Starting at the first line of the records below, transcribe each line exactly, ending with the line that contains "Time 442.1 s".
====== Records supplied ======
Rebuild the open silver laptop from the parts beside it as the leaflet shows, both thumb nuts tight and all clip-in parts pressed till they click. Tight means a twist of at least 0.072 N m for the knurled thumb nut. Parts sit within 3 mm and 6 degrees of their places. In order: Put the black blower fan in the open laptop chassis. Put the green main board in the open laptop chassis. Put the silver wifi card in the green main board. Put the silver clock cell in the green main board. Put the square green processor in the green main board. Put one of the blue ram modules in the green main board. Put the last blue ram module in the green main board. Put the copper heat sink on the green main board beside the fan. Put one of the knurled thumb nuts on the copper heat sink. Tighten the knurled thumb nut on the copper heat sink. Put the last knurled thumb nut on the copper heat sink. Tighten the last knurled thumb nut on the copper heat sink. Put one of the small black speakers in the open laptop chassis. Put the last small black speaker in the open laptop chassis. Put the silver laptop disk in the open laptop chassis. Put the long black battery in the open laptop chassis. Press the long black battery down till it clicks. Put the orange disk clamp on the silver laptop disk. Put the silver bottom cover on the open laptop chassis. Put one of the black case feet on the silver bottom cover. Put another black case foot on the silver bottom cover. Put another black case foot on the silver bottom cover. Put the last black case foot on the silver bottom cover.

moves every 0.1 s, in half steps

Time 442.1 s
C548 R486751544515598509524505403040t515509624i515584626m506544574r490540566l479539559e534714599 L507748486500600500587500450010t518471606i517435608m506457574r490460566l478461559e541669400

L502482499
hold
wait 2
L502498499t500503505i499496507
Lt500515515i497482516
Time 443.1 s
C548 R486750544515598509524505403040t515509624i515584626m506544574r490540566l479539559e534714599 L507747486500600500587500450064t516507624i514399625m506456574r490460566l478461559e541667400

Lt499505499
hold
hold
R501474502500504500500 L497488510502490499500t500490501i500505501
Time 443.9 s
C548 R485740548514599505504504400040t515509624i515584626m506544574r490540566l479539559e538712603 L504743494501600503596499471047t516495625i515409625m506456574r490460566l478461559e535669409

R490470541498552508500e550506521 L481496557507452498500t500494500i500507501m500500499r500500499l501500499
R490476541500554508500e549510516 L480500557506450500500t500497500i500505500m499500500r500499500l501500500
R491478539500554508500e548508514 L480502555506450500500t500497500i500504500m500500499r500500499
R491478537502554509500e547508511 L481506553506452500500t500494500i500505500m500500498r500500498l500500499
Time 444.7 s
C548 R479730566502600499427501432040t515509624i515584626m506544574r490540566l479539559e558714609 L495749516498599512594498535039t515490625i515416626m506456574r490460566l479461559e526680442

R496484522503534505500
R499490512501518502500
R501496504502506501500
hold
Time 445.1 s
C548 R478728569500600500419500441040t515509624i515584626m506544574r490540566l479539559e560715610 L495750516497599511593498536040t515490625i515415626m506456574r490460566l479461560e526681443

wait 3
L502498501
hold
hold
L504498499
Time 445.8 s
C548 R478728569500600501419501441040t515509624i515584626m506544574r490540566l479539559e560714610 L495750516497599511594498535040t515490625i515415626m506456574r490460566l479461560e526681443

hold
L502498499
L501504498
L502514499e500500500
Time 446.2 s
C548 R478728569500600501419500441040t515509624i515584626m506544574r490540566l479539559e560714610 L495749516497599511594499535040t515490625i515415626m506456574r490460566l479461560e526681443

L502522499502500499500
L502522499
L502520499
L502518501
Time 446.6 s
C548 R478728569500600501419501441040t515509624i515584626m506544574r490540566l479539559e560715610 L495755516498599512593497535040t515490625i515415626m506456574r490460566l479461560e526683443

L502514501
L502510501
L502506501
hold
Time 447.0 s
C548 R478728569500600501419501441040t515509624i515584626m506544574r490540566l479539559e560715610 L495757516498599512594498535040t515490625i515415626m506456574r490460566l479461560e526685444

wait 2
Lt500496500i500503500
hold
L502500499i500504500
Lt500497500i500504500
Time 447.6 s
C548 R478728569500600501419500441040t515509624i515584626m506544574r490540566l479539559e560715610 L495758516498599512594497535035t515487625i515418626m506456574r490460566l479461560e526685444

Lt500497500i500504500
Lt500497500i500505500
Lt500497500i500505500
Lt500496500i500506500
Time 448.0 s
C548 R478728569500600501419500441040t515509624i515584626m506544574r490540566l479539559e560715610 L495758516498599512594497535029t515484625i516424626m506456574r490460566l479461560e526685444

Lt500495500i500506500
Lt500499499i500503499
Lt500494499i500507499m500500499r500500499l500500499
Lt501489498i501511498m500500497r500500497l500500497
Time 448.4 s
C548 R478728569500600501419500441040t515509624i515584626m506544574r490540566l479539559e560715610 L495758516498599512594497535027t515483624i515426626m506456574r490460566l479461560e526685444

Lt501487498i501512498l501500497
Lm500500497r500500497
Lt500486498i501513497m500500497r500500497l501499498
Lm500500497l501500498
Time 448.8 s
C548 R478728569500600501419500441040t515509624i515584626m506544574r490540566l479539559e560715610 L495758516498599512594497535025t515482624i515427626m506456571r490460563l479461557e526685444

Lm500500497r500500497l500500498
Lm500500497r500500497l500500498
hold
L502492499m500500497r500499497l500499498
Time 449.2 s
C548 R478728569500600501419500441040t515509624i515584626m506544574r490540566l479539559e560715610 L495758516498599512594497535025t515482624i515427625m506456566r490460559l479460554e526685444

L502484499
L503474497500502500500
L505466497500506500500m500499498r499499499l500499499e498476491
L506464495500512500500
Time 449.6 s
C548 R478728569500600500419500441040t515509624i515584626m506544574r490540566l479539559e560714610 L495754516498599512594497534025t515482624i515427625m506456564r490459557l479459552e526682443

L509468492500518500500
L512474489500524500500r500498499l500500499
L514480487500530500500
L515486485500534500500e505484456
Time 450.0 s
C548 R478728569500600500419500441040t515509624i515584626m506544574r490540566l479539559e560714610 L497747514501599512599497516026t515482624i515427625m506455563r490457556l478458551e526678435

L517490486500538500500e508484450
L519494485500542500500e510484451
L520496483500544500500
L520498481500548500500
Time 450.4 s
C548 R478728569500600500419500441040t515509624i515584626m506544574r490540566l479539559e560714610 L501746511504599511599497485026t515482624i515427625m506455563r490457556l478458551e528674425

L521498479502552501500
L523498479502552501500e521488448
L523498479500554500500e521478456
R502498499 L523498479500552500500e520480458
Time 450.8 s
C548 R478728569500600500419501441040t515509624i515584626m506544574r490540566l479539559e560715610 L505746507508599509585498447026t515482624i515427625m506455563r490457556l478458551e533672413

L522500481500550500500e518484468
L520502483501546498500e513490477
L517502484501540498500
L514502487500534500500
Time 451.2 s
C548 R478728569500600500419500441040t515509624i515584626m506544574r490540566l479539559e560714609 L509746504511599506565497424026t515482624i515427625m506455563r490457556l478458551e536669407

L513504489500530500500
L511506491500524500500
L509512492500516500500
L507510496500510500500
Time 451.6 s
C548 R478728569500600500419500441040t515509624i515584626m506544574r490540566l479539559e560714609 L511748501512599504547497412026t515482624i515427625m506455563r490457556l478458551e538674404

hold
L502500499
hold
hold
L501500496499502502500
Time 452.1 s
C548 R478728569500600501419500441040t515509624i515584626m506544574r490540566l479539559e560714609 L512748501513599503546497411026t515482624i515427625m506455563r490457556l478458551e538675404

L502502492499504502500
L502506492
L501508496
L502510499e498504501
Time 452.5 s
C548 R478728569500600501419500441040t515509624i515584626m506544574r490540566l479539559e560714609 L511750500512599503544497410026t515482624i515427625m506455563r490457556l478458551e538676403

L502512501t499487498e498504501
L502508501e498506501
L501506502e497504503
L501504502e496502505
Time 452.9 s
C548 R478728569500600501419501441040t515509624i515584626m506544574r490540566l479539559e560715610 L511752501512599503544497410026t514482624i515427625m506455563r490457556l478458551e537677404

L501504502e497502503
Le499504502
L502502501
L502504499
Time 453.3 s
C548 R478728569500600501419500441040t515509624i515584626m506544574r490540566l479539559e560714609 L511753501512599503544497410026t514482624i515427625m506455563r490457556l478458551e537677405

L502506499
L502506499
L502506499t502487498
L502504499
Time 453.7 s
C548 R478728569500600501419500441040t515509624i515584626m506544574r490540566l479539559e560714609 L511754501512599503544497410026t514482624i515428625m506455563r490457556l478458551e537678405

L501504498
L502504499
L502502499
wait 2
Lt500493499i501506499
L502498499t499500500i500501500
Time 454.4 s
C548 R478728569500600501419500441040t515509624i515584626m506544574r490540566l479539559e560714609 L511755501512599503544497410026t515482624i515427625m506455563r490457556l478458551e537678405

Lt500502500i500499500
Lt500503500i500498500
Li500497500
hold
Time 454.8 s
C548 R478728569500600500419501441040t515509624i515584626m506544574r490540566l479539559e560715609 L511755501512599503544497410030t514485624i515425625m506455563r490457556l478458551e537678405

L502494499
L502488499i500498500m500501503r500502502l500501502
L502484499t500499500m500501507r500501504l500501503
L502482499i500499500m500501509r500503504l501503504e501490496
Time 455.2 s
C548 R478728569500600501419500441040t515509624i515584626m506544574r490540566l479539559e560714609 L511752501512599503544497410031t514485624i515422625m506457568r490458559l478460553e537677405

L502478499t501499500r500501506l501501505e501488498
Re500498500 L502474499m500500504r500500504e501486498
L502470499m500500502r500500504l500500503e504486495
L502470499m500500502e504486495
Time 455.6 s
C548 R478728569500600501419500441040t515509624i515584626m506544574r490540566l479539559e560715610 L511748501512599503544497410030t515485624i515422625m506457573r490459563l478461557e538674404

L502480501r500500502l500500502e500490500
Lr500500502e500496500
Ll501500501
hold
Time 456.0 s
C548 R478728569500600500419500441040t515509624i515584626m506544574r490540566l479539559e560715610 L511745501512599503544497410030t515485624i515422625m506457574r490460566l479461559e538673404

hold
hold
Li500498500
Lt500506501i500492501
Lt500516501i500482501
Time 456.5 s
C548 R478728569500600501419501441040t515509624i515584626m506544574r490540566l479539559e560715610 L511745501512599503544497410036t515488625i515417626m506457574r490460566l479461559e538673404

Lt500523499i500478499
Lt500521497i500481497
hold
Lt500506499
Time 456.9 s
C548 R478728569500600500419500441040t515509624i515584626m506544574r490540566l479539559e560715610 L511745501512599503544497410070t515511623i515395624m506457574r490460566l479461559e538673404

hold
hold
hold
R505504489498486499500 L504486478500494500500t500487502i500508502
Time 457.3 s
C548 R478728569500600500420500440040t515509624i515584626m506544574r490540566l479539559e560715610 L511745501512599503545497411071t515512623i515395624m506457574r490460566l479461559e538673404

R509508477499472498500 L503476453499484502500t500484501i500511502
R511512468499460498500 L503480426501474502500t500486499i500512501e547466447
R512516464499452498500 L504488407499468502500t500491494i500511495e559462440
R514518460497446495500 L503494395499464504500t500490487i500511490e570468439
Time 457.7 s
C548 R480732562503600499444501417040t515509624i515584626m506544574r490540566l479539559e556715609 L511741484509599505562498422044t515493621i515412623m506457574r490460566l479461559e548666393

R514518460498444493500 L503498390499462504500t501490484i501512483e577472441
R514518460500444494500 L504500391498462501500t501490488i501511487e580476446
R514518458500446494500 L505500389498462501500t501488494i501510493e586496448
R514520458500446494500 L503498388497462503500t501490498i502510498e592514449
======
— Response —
Rebuild the open silver laptop from the parts beside it as the leaflet shows, both thumb nuts tight and all clip-in parts pressed till they click. Tight means a twist of at least 0.072 N m for the knurled thumb nut. Parts sit within 3 mm and 6 degrees of their places. In order: Put the black blower fan in the open laptop chassis. Put the green main board in the open laptop chassis. Put the silver wifi card in the green main board. Put the silver clock cell in the green main board. Put the square green processor in the green main board. Put one of the blue ram modules in the green main board. Put the last blue ram module in the green main board. Put the copper heat sink on the green main board beside the fan. Put one of the knurled thumb nuts on the copper heat sink. Tighten the knurled thumb nut on the copper heat sink. Put the last knurled thumb nut on the copper heat sink. Tighten the last knurled thumb nut on the copper heat sink. Put one of the small black speakers in the open laptop chassis. Put the last small black speaker in the open laptop chassis. Put the silver laptop disk in the open laptop chassis. Put the long black battery in the open laptop chassis. Press the long black battery down till it clicks. Put the orange disk clamp on the silver laptop disk. Put the silver bottom cover on the open laptop chassis. Put one of the black case feet on the silver bottom cover. Put another black case foot on the silver bottom cover. Put another black case foot on the silver bottom cover. Put the last black case foot on the silver bottom cover.

moves every 0.1 s, in half steps

Time 442.1 s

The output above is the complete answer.